2 Needham called on the radio and asked how long ago the incident had occurred. Byrne spoke to D.M. again, who told him the incident had happened five to ten minutes earlier. Officer Needham then asked whether one of the men was wearing a white T-shirt under a black T-shirt. D.M. said the man wore a white T-shirt under a black hoodie. Officer Needham testified he stopped at an intersection on the afternoon of May 25, 2011, when he saw Bassett walking with two other men. Needham watched the men for five to ten seconds, and then sent a radio transmission to Officer Byrne, one the officers who was with D.M. Needham had Byrne ask D.M. if one of the men was heavy- set with dreadlocks, wearing a black T-shirt with a long white T-shirt underneath it. After a pause, Byrne radioed back and said the descriptions matched. At some point, D.M. was asked to identify three individuals. The police took him to identify the people they had picked up. Before D.M. was taken from the corner store to identify any suspects, the police had him read and sign a San Francisco Police Department Cold Show Admonition and Report form. The form stated that he might or might not see the culprits, that he should not assume that the people he would see were the ones who committed the crime, and that he did not have to identify anyone. A police officer read the form to D.M. aloud. He was asked whether he understood what it meant, and he said he did. The officers then drove D.M. to view three people. D.M. did not remember hearing radio conversations between officers while they drove. He identified two of the people as the men who robbed him. He testified that his identification of the two people who robbed him was based on his own personal recollection of the incident.
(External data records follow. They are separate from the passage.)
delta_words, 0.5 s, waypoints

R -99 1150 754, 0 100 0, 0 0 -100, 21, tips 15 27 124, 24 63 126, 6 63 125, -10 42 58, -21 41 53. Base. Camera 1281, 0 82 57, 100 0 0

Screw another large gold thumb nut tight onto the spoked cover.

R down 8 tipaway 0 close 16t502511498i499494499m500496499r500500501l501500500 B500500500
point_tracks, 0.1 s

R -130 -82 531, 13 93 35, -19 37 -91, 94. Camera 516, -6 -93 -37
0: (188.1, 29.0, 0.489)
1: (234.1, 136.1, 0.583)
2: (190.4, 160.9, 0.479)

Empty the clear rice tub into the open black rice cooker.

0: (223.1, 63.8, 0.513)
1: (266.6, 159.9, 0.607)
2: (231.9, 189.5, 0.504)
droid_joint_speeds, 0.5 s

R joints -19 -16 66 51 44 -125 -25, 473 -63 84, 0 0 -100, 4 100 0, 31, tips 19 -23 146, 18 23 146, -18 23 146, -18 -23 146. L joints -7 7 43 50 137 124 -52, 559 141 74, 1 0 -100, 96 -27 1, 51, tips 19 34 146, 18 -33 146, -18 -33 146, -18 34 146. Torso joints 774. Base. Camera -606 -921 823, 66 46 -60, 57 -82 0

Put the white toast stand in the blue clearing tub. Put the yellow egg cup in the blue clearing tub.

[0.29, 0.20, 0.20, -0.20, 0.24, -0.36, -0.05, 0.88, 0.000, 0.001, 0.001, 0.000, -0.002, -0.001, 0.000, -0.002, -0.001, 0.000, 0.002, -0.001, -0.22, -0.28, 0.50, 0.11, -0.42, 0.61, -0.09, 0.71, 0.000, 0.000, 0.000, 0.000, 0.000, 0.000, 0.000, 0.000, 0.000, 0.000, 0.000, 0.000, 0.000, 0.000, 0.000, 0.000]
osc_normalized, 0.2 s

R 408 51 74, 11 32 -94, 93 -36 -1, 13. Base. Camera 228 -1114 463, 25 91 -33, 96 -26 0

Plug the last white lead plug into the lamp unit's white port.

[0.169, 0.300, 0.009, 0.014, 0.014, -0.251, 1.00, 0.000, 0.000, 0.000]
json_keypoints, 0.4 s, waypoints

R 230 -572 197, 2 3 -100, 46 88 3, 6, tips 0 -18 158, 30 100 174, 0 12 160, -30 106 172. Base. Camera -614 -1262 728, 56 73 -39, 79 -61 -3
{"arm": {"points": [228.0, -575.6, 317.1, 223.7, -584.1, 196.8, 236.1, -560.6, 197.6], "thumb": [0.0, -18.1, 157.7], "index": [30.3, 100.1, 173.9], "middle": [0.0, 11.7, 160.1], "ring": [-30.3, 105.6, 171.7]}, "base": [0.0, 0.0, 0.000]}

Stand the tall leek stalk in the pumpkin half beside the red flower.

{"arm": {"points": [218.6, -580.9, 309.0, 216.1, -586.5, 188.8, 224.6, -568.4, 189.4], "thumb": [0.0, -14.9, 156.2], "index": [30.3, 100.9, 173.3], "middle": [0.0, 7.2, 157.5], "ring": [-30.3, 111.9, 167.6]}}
After he made the identifications, D.M. was taken to the police station where he had a further conversation with the police officers. There, he was told the police had apprehended two of the three men who robbed him, and that a third man, whom D.M. had been unable to identify, had left. When the testimony at the hearing on the motion in limine concluded, the court heard argument from counsel. Defense counsel pointed out that D.M. could not describe the robbers when he spoke with 911. She contended that while D.M. was in the police

3 car, Officer Needham called on the radio with a “description that did not comport with the original description given by [D.M.],” in that it did not mention a white T-shirt. D.M. was asked whether one of the robbers wore a long white T-shirt and a black T-shirt, and he answered yes. D.M. then identified Bassett, who was wearing clothes that, counsel argued, he had heard described over a police radio. Defense counsel asserted that the cold show identification procedure was suggestive and should be excluded because D.M. was “fed” the description of the robber by the police before he was asked to identify him. She argued the procedure was suggestive because “[w]e have one individual with dreadlocks . . . who is being shown by a police officer after having been described by another police officer to this young, frightened child, who says he’s never had anything . . . like this happen to him before.” Counsel concluded by saying that allowing D.M. to make an in-court identification when he had no recollection of what the defendant looked like would “make[] a mockery of justice.” The prosecutor argued the defense had failed to show there was a substantial likelihood of misidentification because the police admonished D.M. before the field identification that he did not have to identify anyone, and that the people he was going to see might or might not be the perpetrators. The prosecutor disputed the argument that D.M.